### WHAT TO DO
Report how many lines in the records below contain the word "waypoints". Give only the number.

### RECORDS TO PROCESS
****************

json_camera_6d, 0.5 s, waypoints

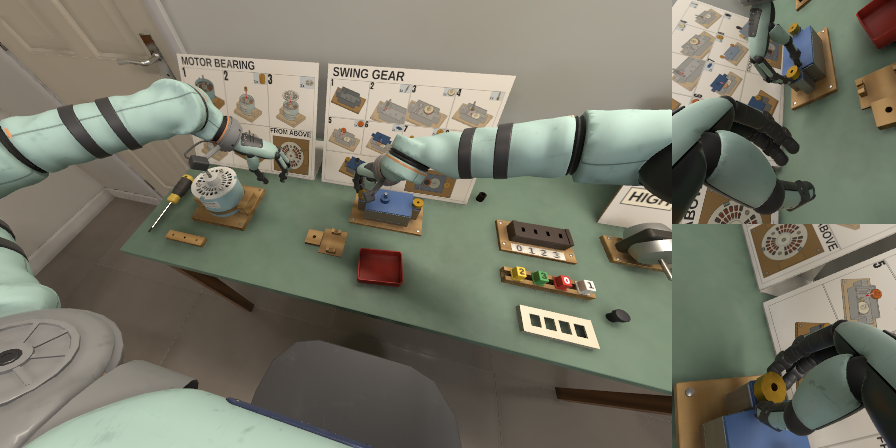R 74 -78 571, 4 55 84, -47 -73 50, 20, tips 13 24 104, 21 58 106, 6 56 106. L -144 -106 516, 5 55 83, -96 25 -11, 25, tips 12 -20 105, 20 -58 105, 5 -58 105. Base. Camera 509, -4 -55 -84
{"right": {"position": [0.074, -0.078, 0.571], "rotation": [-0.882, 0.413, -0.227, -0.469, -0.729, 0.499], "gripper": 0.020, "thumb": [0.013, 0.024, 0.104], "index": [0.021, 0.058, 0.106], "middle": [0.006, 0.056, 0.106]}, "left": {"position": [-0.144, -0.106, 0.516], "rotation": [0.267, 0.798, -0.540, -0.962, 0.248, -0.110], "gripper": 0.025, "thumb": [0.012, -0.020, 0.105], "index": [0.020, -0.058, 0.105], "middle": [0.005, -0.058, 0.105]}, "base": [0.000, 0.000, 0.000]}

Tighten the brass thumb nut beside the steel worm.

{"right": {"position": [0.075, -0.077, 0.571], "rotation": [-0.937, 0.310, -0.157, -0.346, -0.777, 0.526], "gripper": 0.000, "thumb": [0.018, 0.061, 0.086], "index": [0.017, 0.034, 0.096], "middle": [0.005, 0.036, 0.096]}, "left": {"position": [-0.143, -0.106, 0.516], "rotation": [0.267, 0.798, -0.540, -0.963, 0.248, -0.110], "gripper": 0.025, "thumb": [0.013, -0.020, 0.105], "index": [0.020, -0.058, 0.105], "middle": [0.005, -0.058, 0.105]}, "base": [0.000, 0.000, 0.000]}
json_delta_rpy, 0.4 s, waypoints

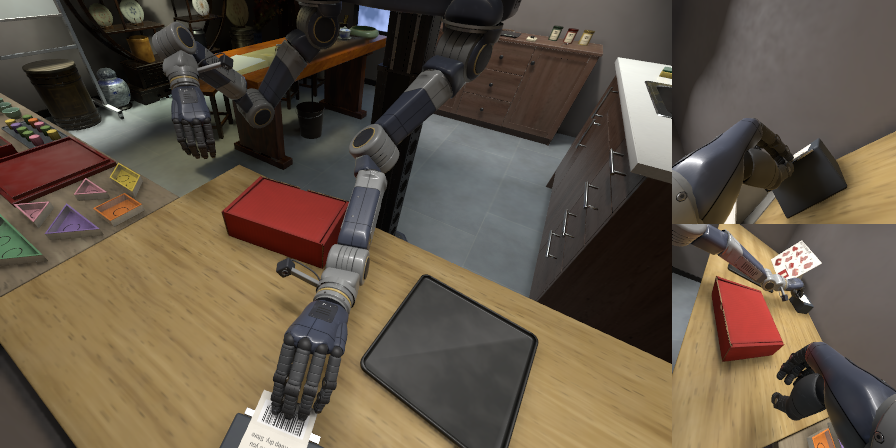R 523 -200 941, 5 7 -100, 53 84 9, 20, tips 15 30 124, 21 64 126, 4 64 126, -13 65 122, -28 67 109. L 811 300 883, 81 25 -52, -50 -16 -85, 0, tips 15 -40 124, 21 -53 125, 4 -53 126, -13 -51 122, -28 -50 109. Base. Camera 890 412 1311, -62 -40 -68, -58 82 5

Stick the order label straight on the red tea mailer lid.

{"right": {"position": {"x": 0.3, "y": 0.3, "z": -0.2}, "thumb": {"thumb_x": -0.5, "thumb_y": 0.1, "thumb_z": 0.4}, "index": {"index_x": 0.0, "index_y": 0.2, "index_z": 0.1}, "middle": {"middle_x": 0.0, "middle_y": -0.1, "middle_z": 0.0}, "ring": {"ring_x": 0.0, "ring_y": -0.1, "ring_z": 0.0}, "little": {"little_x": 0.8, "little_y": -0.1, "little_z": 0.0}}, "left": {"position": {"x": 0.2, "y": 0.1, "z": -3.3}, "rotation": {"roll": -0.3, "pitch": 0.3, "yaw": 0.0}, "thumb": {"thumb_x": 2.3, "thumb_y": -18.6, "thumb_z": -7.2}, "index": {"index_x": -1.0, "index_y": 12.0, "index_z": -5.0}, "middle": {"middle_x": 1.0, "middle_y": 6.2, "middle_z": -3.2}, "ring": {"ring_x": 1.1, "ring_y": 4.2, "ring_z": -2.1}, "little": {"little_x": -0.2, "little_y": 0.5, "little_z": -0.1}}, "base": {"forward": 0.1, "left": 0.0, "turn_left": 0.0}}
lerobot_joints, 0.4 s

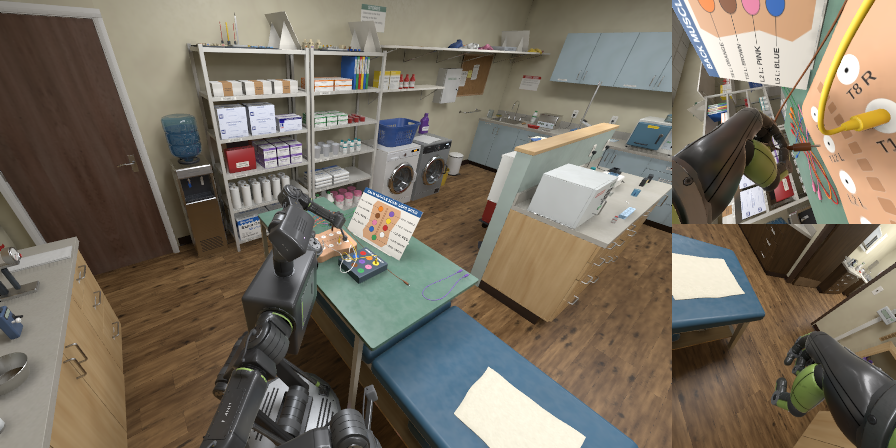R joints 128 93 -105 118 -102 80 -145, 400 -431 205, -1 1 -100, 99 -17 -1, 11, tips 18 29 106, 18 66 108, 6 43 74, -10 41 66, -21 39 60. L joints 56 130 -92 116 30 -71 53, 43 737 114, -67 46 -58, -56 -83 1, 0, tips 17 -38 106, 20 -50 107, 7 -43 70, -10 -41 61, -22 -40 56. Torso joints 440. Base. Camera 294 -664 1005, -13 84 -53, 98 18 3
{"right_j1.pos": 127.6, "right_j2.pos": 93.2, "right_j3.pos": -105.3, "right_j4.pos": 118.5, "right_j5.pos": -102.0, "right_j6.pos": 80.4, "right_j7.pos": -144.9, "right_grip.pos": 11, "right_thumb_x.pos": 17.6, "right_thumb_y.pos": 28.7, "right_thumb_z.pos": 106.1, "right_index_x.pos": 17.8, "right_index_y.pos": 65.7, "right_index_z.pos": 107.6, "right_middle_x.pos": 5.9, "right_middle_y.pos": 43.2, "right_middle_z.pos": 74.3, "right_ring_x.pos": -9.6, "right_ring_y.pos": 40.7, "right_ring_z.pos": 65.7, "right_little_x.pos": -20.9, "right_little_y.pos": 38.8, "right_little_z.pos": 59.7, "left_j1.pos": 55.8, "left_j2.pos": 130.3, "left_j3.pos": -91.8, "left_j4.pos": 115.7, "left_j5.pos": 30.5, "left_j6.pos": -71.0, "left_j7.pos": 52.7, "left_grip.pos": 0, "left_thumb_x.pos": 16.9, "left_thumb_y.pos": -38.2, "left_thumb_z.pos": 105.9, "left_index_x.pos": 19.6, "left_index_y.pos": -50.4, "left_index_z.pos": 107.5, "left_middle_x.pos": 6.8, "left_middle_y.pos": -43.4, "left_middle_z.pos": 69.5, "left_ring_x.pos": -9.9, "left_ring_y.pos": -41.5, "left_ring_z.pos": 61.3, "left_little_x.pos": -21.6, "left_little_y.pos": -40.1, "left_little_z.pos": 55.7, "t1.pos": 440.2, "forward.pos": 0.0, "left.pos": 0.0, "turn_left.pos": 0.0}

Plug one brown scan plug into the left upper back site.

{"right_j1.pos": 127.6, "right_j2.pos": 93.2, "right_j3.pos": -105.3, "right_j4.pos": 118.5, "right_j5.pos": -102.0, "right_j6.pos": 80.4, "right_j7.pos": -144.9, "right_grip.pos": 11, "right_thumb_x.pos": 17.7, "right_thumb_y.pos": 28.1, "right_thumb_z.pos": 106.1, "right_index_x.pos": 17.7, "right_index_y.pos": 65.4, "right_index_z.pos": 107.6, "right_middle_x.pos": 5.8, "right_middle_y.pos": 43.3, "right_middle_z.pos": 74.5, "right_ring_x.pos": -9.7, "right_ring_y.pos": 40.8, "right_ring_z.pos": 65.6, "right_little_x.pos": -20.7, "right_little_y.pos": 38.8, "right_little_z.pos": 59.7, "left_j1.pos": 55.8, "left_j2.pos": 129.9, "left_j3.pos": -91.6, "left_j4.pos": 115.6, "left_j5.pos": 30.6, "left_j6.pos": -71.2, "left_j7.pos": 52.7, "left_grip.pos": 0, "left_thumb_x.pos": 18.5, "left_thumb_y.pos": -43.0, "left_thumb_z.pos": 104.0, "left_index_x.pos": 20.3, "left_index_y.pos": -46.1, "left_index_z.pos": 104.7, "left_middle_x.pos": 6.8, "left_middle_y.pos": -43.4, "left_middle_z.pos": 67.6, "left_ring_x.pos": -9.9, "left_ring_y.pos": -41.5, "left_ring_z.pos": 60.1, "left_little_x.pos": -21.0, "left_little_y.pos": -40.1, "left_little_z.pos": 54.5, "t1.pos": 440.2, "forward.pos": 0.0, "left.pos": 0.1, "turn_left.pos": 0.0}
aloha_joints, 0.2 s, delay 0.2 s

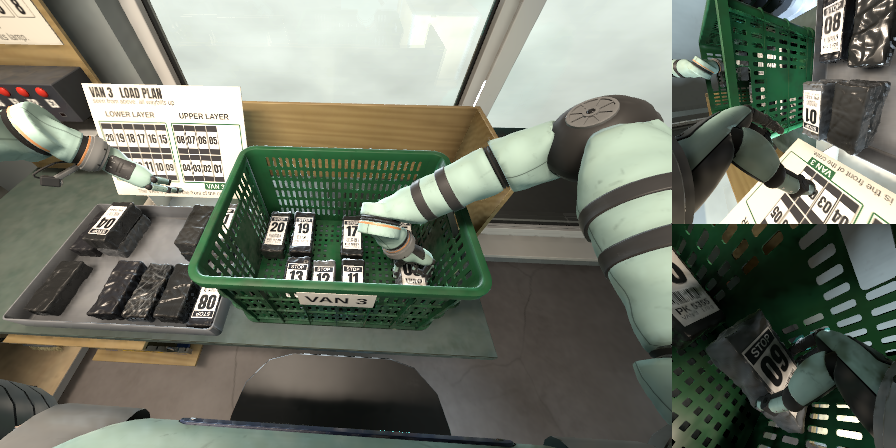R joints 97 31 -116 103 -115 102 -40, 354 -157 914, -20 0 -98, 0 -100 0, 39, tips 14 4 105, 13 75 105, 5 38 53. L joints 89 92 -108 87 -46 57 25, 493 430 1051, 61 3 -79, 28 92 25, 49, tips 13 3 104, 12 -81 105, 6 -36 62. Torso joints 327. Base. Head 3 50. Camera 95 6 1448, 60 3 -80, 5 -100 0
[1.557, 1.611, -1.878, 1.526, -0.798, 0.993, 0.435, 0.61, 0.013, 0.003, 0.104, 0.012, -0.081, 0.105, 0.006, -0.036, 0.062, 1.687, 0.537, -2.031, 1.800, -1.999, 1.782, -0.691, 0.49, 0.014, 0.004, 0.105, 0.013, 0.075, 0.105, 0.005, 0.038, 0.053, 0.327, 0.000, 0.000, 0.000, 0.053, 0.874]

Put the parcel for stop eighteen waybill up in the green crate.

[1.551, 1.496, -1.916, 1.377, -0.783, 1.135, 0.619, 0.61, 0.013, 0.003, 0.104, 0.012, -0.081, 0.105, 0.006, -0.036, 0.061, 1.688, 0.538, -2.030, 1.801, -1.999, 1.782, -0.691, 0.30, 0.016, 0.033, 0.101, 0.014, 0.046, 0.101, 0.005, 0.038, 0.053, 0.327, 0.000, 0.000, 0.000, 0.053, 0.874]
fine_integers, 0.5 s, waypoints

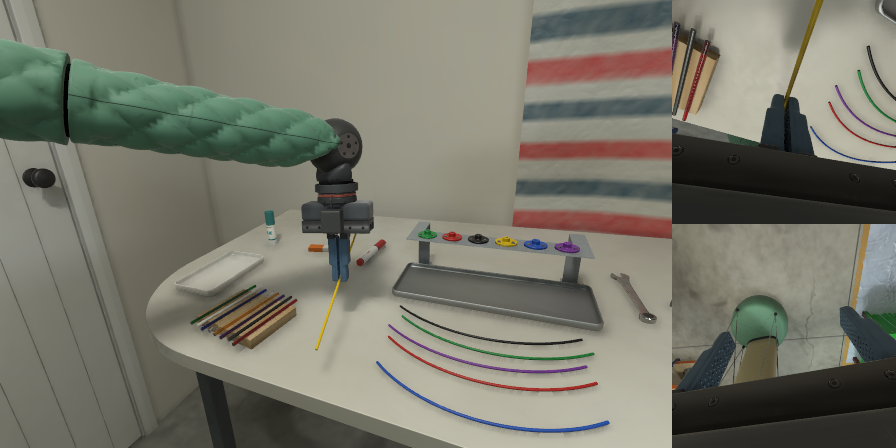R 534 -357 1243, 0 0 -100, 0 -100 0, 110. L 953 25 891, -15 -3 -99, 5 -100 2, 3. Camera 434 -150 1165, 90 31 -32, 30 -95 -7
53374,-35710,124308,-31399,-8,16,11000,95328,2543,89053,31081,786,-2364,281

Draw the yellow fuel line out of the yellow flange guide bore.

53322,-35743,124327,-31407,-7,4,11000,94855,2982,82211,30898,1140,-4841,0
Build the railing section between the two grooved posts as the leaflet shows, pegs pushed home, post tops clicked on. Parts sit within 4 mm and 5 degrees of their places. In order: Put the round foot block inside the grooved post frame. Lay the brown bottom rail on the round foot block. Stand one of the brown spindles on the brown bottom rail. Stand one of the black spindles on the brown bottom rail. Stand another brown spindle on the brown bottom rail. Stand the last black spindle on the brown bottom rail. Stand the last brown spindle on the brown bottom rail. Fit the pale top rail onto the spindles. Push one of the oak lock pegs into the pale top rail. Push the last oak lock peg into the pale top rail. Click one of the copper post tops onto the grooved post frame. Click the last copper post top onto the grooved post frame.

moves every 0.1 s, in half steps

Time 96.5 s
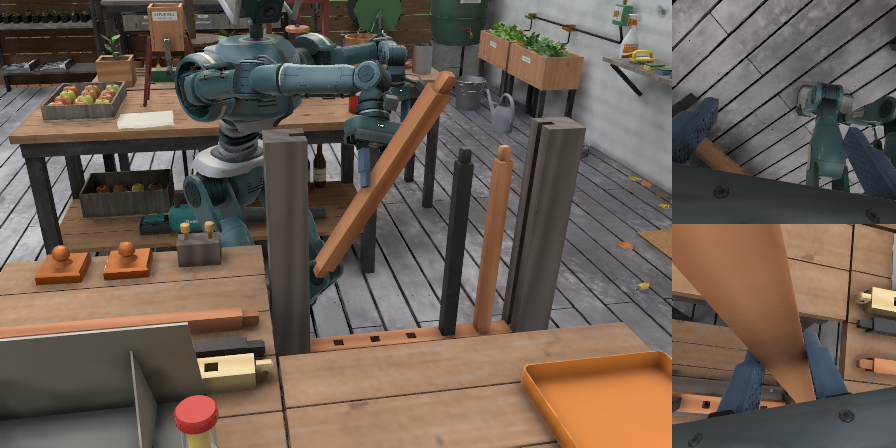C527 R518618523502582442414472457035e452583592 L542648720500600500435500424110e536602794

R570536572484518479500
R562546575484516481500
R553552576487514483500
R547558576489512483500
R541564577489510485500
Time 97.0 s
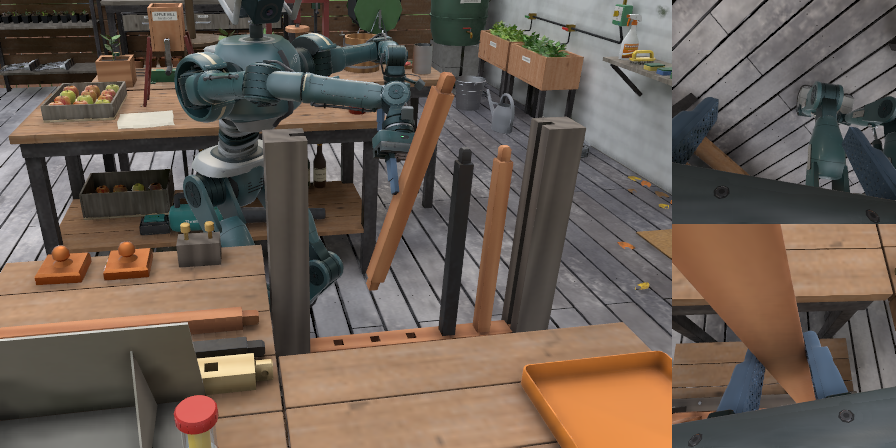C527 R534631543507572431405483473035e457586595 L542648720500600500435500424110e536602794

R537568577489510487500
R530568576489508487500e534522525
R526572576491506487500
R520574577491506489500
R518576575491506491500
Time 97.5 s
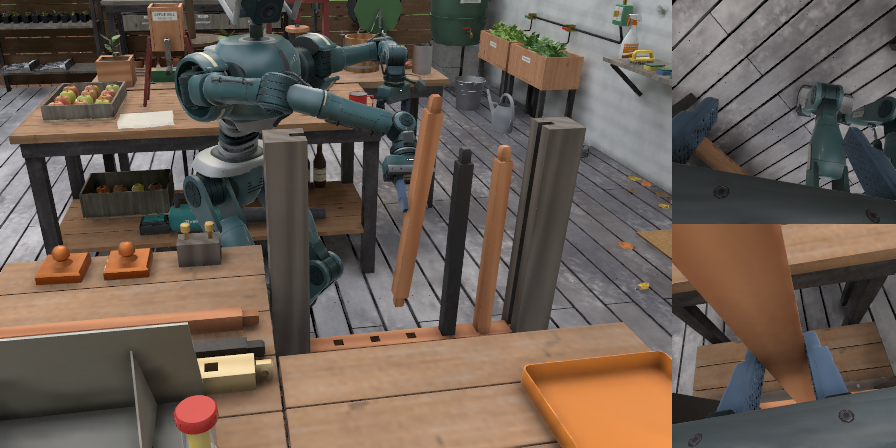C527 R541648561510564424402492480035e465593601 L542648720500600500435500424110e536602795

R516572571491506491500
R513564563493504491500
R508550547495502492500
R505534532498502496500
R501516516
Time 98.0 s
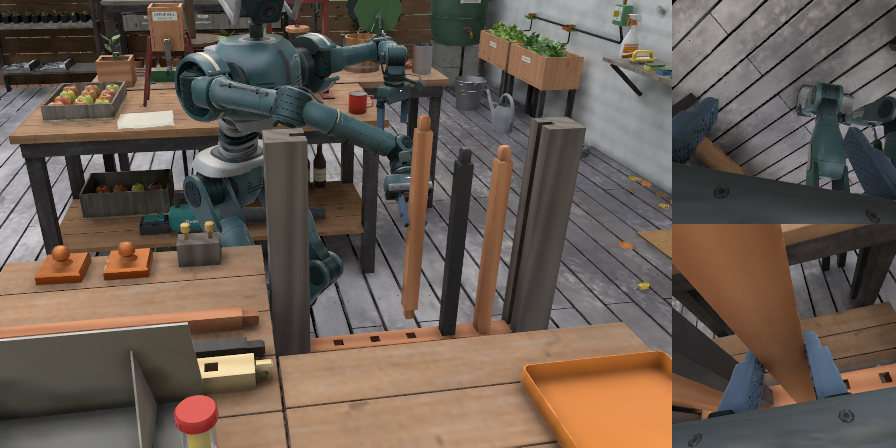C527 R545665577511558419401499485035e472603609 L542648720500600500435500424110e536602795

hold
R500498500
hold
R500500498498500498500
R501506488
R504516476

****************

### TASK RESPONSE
3